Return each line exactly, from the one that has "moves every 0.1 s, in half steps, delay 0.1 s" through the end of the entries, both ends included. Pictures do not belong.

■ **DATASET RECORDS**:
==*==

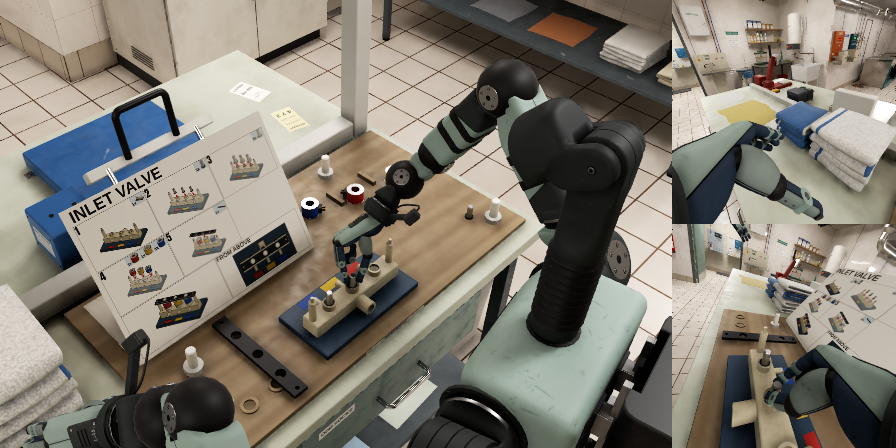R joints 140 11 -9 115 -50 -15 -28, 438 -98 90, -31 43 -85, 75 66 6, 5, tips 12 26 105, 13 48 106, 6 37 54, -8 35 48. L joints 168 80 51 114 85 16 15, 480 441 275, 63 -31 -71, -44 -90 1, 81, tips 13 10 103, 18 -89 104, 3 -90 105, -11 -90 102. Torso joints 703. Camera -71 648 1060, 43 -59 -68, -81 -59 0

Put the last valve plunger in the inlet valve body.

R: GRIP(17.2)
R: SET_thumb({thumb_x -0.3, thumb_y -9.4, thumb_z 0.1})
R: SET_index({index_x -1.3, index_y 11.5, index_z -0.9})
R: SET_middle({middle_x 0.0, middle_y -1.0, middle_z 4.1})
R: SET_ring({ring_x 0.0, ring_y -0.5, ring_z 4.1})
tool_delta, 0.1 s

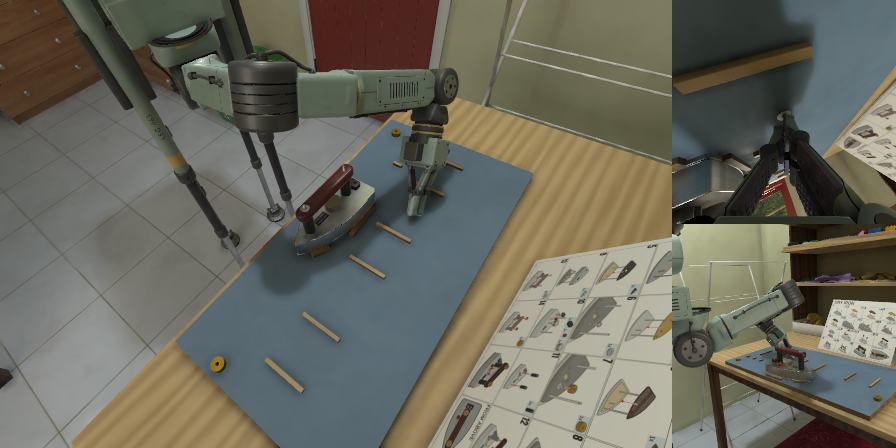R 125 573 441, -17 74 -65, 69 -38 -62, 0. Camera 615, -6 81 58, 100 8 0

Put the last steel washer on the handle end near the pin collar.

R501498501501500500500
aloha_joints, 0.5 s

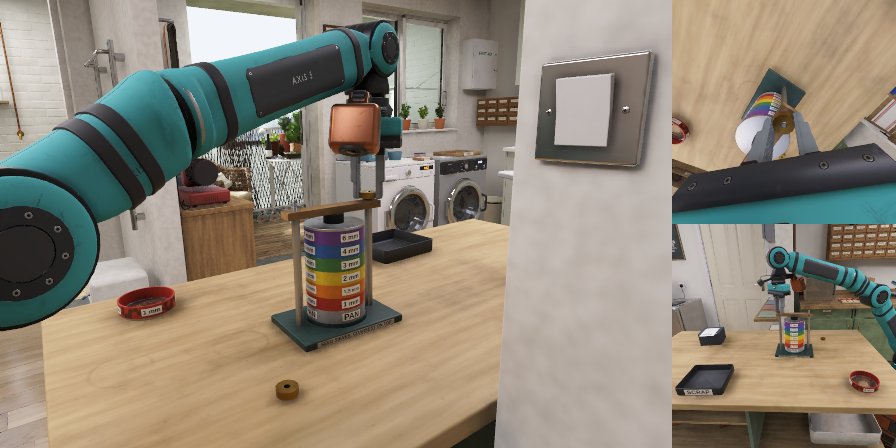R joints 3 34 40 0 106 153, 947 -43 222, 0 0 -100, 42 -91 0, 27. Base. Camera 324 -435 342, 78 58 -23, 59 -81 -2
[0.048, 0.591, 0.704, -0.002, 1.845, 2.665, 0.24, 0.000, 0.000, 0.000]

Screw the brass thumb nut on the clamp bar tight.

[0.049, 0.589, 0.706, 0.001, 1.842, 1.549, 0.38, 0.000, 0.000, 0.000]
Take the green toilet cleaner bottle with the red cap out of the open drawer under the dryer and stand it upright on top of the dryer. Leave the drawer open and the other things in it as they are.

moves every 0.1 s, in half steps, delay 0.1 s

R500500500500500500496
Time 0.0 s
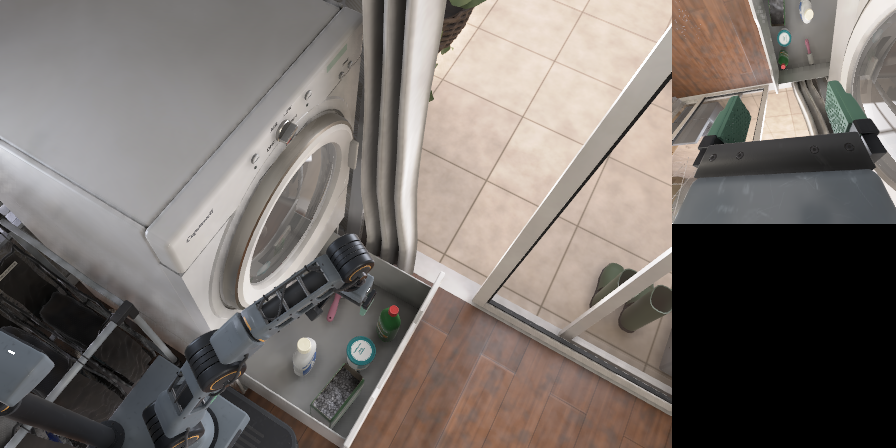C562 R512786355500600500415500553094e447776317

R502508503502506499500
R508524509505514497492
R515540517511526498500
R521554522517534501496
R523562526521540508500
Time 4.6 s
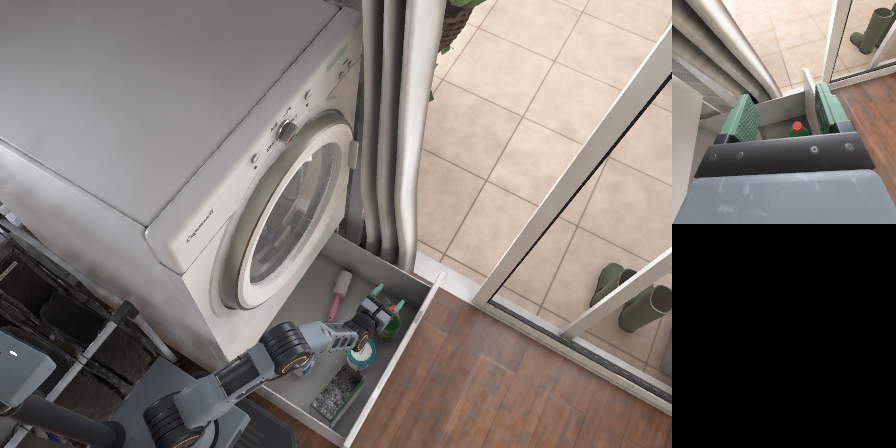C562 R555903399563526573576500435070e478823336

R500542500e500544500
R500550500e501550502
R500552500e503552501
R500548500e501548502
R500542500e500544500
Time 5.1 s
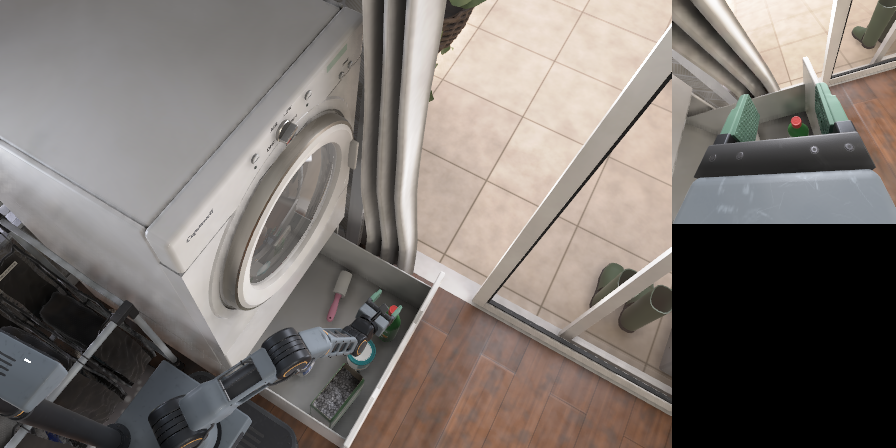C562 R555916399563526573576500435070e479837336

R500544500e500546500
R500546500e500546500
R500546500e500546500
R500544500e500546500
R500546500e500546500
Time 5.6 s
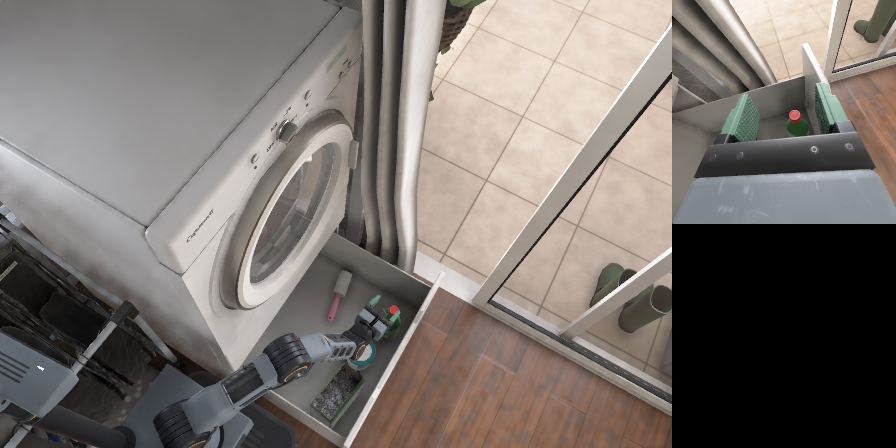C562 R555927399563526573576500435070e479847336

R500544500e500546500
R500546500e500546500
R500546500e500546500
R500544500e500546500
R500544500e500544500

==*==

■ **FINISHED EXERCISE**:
moves every 0.1 s, in half steps, delay 0.1 s

R500500500500500500496
Time 0.0 s
C562 R512786355500600500415500553094e447776317

R502508503502506499500
R508524509505514497492
R515540517511526498500
R521554522517534501496
R523562526521540508500
Time 4.6 s
C562 R555903399563526573576500435070e478823336

R500542500e500544500
R500550500e501550502
R500552500e503552501
R500548500e501548502
R500542500e500544500
Time 5.1 s
C562 R555916399563526573576500435070e479837336

R500544500e500546500
R500546500e500546500
R500546500e500546500
R500544500e500546500
R500546500e500546500
Time 5.6 s
C562 R555927399563526573576500435070e479847336

R500544500e500546500
R500546500e500546500
R500546500e500546500
R500544500e500546500
R500544500e500544500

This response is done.